The company’s biggest shareholder, Hyosung, which holds 11.65 percent of total shares, didn’t want to approve another term for Park due to the weak performance of Capro over the past few years. The second-biggest shareholder, Kolon, which holds 9.56 percent, sided with Hyosung. However, the result that came out was something that no one has expected.

But minority shareholders, which account for 78.3 percent of the shares, approved Park’s extension.

Minority shareholders in Korea are starting to stand up for their rights. They believe that in the past, the agendas at shareholders’ meetings were set by - and benefitted - large stakeholders, sometimes at their expense.

And even outsiders are starting to make their marks on shareholder meetings.

Kwon O-kyung, a professor of electronic engineering at Hanyang University, was recommended to participate in LG Display’s shareholders’ meeting on March 23 as an independent or non-executive director. But Daishin Economic Research Institute, which was a consultant for the meeting, disapproved of Kwon’s participation because he worked as an adviser to the company in the past. LG Display backed Daishin’s disapproval.

Analysts say it is positive thing that shareholder meetings are being shaken up.

“In the United States, shareholders began getting involved in the discussions 30 years ago and Japan, which adopted the stewardship code three years ago, saw a positive impact on raising the value of the market,” said Chang Hwa-tak, a researcher at Dongbu Securities.

The stewardship code is a set of guidelines encouraging institutional investors to execute their voting rights in a more responsible manner and engage in the creating of sustainable, long-term corporate values.

“A rise in the number of active shareholders will raise market prices in the country as well,” Chang said.

However, the impact of minority shareholders on companies’ policies is still limited.

According to Daishin Economic Research Institute, there were 66 agenda items introduced by shareholders at this year’s shareholders’ meeting of companies listen in Korea. In order for a shareholder to get an item on the agenda, he or she needs to have owned at least 1 percent of the company’s shares for more than six months or to currently own more than 3 percent of the shares. Only four of those agenda items were approved at meetings and only one could actually change the company’s governance structure.

“Shareholders need to submit suggestions six weeks prior to the meetings and companies can announce what they will discuss at the meeting just two weeks before they are actually being held,” said Chung Sun-yeop, a researcher at Daishin. “Companies can strategically choose what will be discussed and what will not.”
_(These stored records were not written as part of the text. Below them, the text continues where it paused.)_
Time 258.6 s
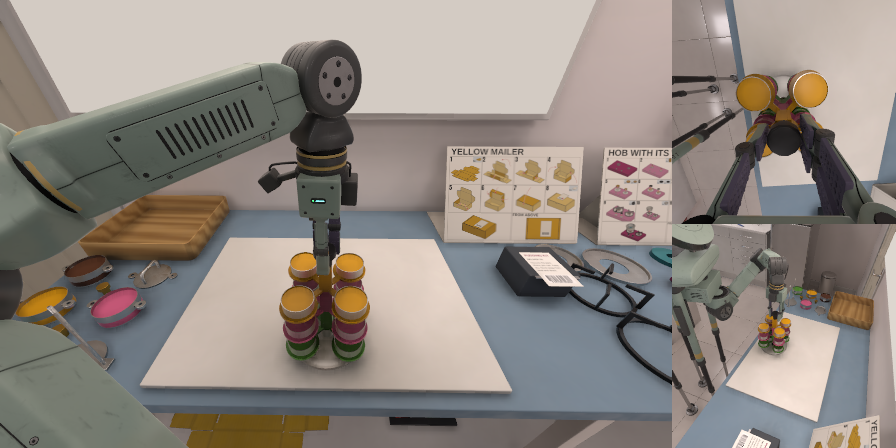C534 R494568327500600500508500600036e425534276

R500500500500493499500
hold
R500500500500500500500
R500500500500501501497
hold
One of the biggest issues is dividends. When shareholders and board members are split on the issue, most companies go with board members’ decision over shareholders.

GS Home Shopping decided to set its dividend for the year at 7,000 won per share at a shareholders’ meeting held March. 17. This was the amount agreed to by board members. Shareholder SC Fundamental unsuccessfully proposed 8,000 per share.

“It is understandable that companies’ governance structures might be breached if regular shareholders are expressing their opinion excessively,” said Hwang Sei-woon, head of capital markets department at Korea Capital Market Institute.

“However, we are not at a level to worry about such issues. Expanding the opportunities for minority shareholders and institutional investors to participate more actively in the voting processes can help companies operate their businesses more transparently and improve their performances.”